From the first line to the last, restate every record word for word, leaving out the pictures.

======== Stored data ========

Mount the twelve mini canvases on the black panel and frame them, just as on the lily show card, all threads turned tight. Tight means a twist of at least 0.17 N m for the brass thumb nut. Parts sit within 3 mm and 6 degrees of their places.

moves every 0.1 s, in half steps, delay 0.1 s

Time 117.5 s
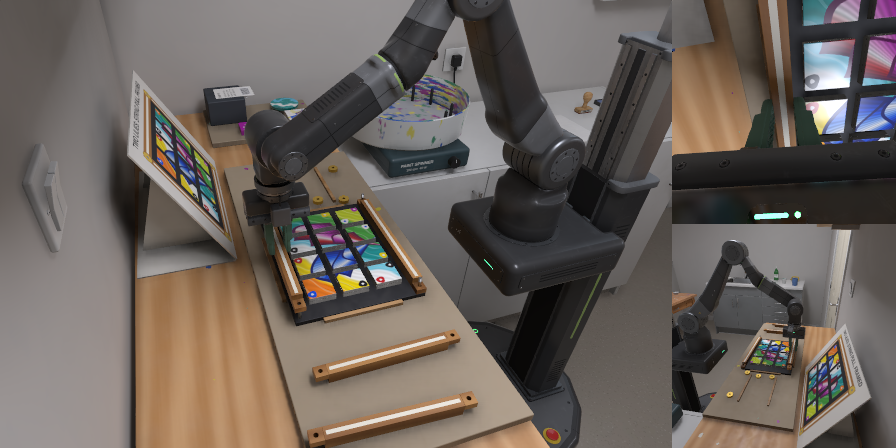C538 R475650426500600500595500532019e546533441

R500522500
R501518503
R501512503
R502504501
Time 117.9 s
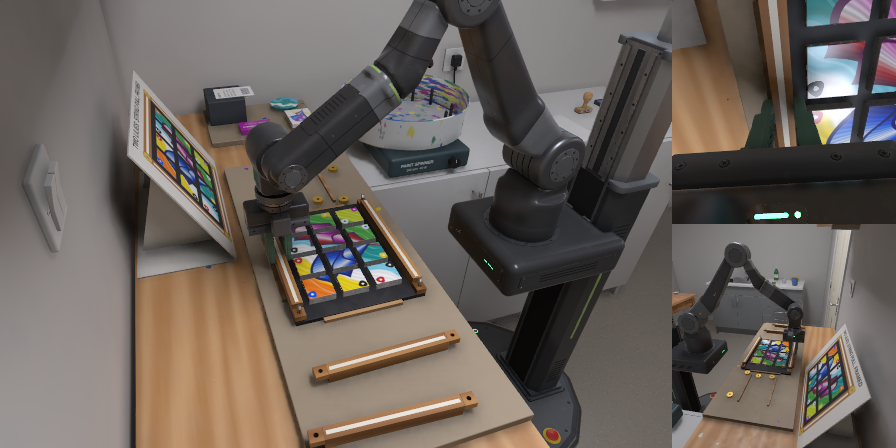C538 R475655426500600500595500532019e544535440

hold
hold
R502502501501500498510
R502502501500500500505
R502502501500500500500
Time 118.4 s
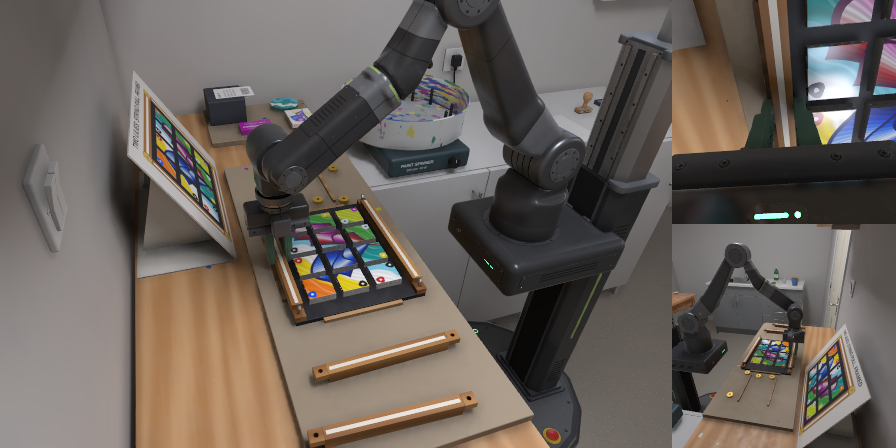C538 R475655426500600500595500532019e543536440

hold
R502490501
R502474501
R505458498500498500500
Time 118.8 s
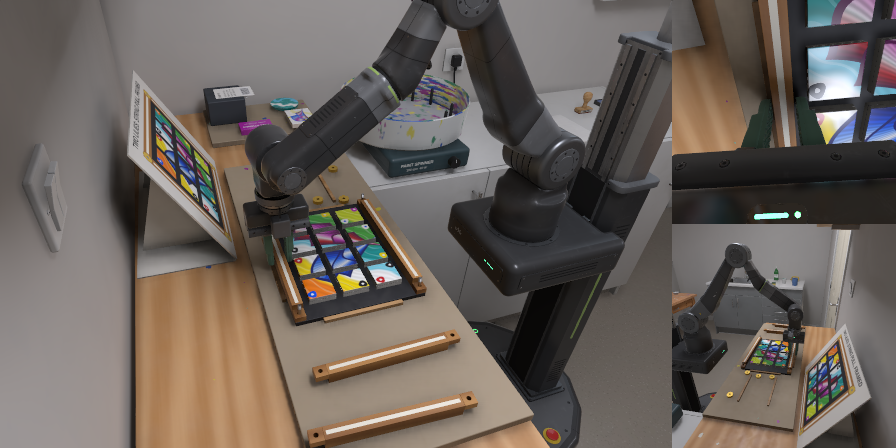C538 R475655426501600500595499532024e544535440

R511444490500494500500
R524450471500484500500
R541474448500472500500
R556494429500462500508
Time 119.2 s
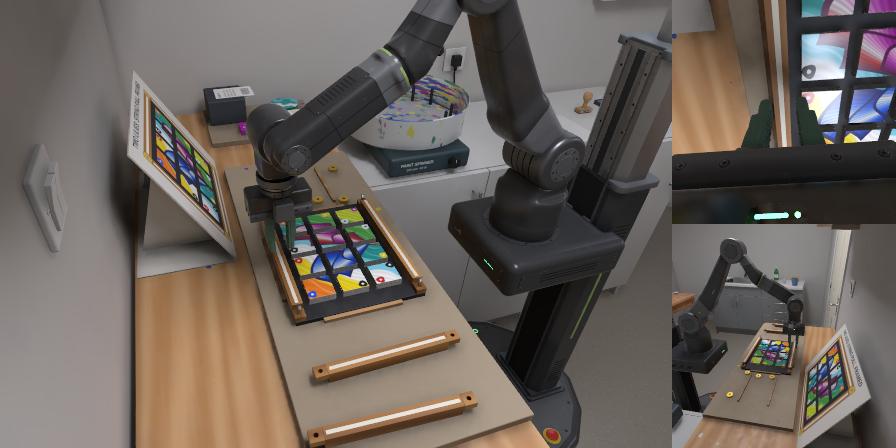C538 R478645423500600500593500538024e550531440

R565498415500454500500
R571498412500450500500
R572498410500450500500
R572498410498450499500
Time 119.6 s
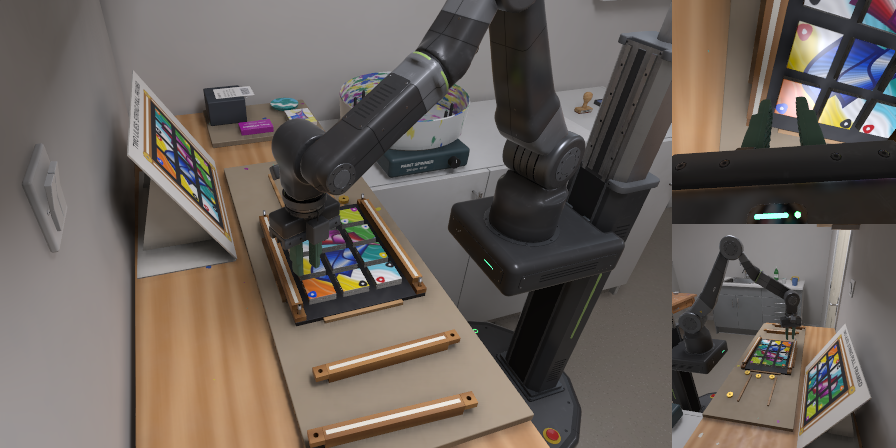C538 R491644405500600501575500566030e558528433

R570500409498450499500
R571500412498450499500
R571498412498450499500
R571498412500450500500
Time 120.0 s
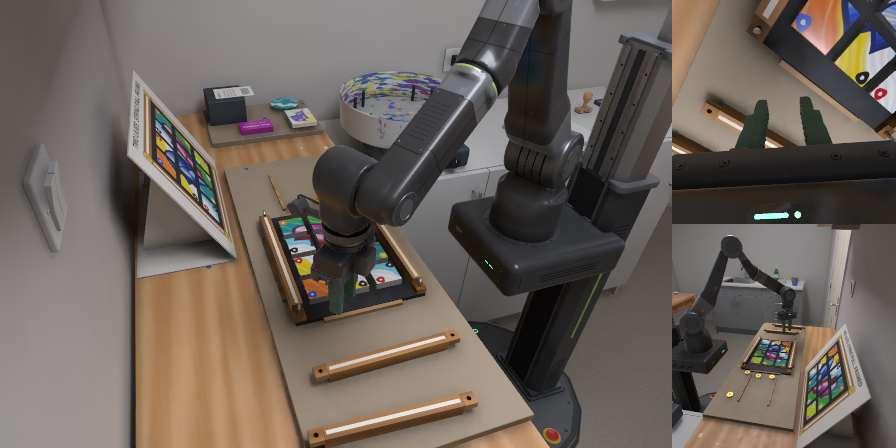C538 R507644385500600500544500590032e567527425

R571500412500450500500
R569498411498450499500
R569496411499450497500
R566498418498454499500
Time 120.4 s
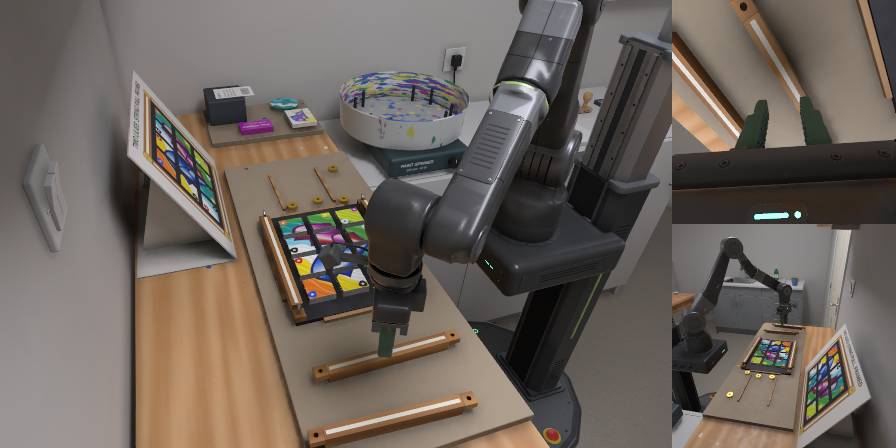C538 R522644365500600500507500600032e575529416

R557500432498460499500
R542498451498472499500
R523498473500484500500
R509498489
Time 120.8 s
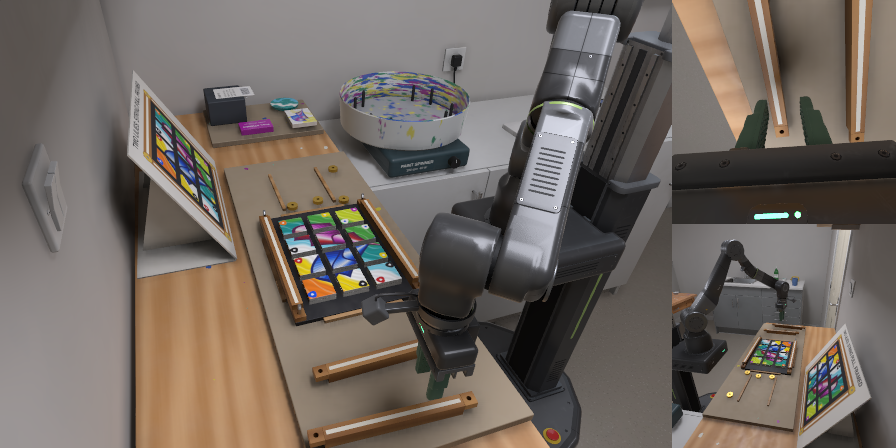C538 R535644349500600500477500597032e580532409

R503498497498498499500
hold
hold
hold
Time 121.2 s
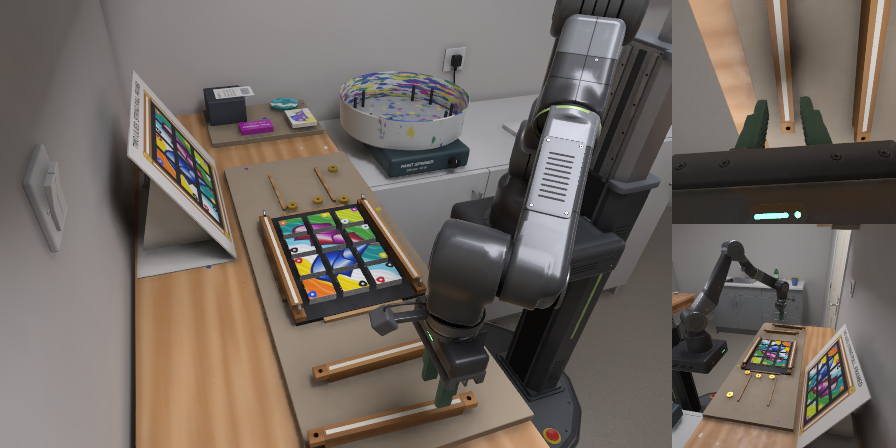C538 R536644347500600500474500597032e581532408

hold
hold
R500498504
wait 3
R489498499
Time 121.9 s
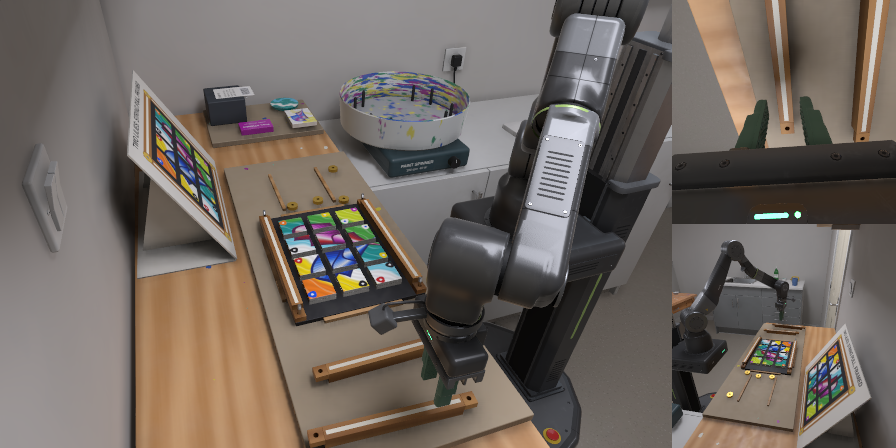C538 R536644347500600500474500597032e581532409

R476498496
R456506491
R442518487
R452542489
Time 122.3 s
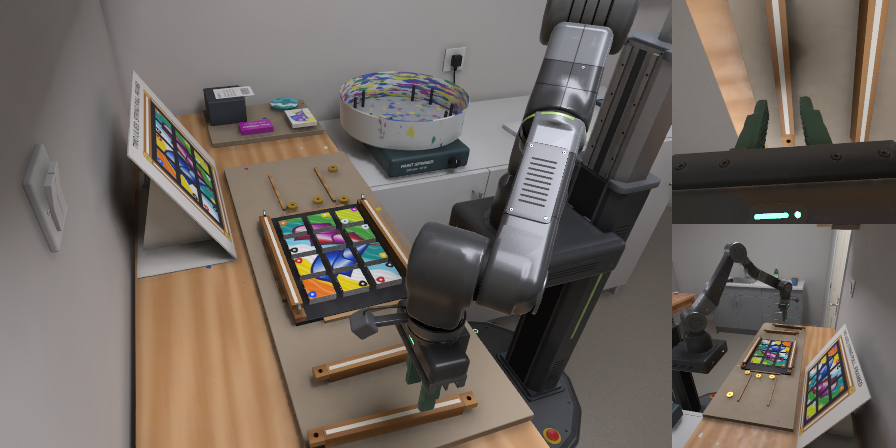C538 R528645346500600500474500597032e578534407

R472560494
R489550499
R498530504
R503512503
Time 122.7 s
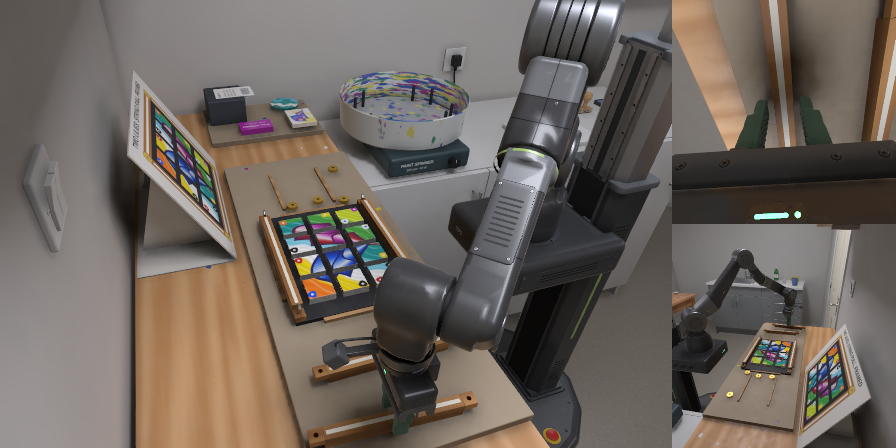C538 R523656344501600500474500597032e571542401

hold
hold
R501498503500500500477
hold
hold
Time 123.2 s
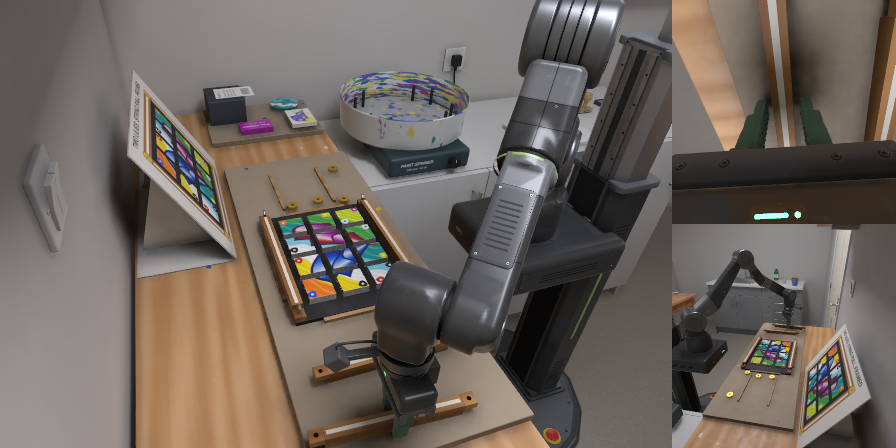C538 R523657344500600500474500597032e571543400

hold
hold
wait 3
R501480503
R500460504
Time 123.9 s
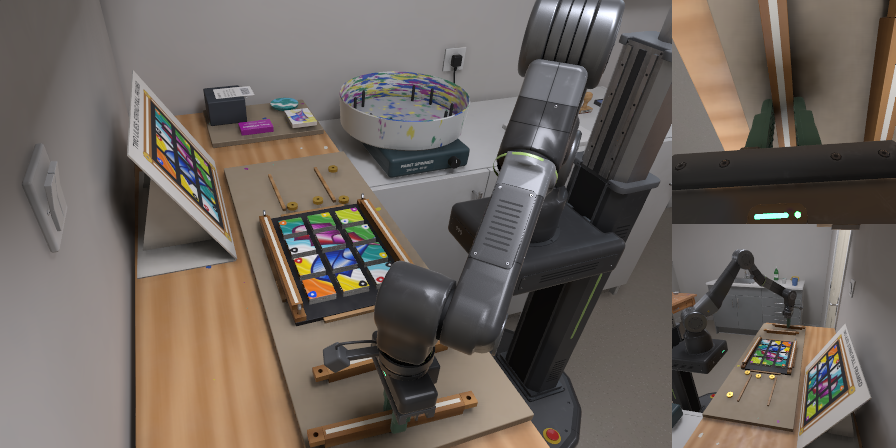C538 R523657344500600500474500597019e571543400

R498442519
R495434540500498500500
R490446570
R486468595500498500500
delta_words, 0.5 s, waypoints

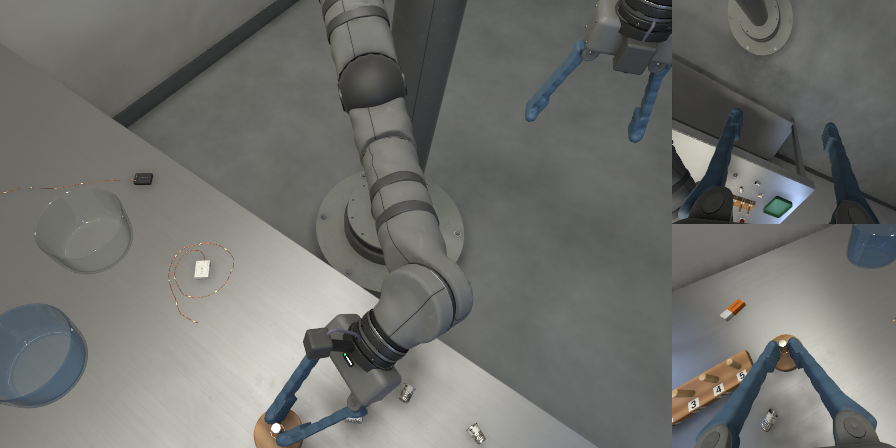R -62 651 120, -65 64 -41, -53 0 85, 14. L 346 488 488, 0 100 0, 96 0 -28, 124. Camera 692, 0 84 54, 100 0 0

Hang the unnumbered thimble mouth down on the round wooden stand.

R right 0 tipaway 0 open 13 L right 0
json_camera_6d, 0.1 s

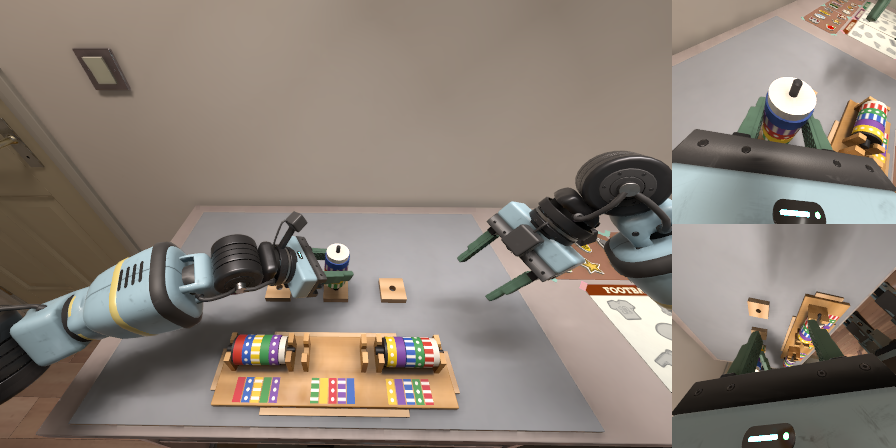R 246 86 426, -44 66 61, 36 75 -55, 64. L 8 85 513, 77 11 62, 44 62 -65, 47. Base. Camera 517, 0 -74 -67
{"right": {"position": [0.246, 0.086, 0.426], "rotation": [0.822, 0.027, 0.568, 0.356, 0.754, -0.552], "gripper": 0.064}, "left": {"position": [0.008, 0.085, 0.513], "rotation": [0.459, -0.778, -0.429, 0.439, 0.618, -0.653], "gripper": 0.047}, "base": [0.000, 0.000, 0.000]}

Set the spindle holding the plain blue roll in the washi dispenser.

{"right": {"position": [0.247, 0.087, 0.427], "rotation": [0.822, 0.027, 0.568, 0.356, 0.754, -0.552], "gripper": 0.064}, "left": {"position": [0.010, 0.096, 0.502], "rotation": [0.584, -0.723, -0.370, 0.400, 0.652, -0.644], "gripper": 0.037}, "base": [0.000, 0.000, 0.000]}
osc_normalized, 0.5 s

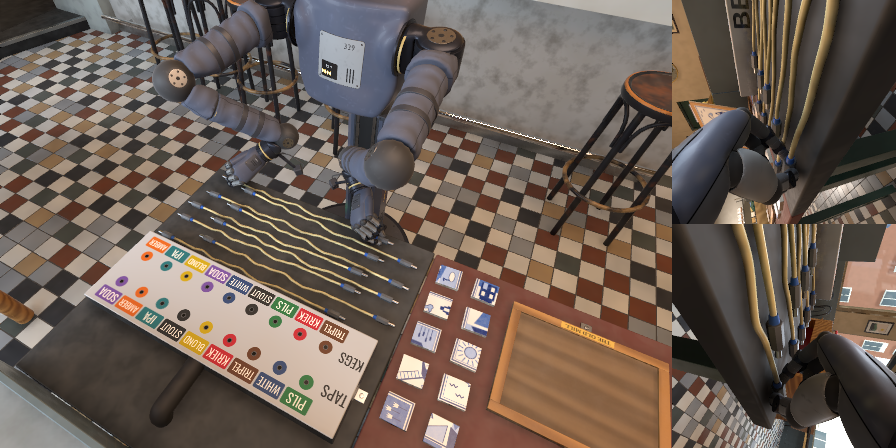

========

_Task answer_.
Mount the twelve mini canvases on the black panel and frame them, just as on the lily show card, all threads turned tight. Tight means a twist of at least 0.17 N m for the brass thumb nut. Parts sit within 3 mm and 6 degrees of their places.

moves every 0.1 s, in half steps, delay 0.1 s

Time 117.5 s
C538 R475650426500600500595500532019e546533441

R500522500
R501518503
R501512503
R502504501
Time 117.9 s
C538 R475655426500600500595500532019e544535440

hold
hold
R502502501501500498510
R502502501500500500505
R502502501500500500500
Time 118.4 s
C538 R475655426500600500595500532019e543536440

hold
R502490501
R502474501
R505458498500498500500
Time 118.8 s
C538 R475655426501600500595499532024e544535440

R511444490500494500500
R524450471500484500500
R541474448500472500500
R556494429500462500508
Time 119.2 s
C538 R478645423500600500593500538024e550531440

R565498415500454500500
R571498412500450500500
R572498410500450500500
R572498410498450499500
Time 119.6 s
C538 R491644405500600501575500566030e558528433

R570500409498450499500
R571500412498450499500
R571498412498450499500
R571498412500450500500
Time 120.0 s
C538 R507644385500600500544500590032e567527425

R571500412500450500500
R569498411498450499500
R569496411499450497500
R566498418498454499500
Time 120.4 s
C538 R522644365500600500507500600032e575529416

R557500432498460499500
R542498451498472499500
R523498473500484500500
R509498489
Time 120.8 s
C538 R535644349500600500477500597032e580532409

R503498497498498499500
hold
hold
hold
Time 121.2 s
C538 R536644347500600500474500597032e581532408

hold
hold
R500498504
wait 3
R489498499
Time 121.9 s
C538 R536644347500600500474500597032e581532409

R476498496
R456506491
R442518487
R452542489
Time 122.3 s
C538 R528645346500600500474500597032e578534407

R472560494
R489550499
R498530504
R503512503
Time 122.7 s
C538 R523656344501600500474500597032e571542401

hold
hold
R501498503500500500477
hold
hold
Time 123.2 s
C538 R523657344500600500474500597032e571543400

hold
hold
wait 3
R501480503
R500460504
Time 123.9 s
C538 R523657344500600500474500597019e571543400

R498442519
R495434540500498500500
R490446570
R486468595500498500500
delta_words, 0.5 s, waypoints

R -62 651 120, -65 64 -41, -53 0 85, 14. L 346 488 488, 0 100 0, 96 0 -28, 124. Camera 692, 0 84 54, 100 0 0

Hang the unnumbered thimble mouth down on the round wooden stand.

R right 0 tipaway 0 open 13 L right 0
json_camera_6d, 0.1 s

R 246 86 426, -44 66 61, 36 75 -55, 64. L 8 85 513, 77 11 62, 44 62 -65, 47. Base. Camera 517, 0 -74 -67
{"right": {"position": [0.246, 0.086, 0.426], "rotation": [0.822, 0.027, 0.568, 0.356, 0.754, -0.552], "gripper": 0.064}, "left": {"position": [0.008, 0.085, 0.513], "rotation": [0.459, -0.778, -0.429, 0.439, 0.618, -0.653], "gripper": 0.047}, "base": [0.000, 0.000, 0.000]}

Set the spindle holding the plain blue roll in the washi dispenser.

{"right": {"position": [0.247, 0.087, 0.427], "rotation": [0.822, 0.027, 0.568, 0.356, 0.754, -0.552], "gripper": 0.064}, "left": {"position": [0.010, 0.096, 0.502], "rotation": [0.584, -0.723, -0.370, 0.400, 0.652, -0.644], "gripper": 0.037}, "base": [0.000, 0.000, 0.000]}
osc_normalized, 0.5 s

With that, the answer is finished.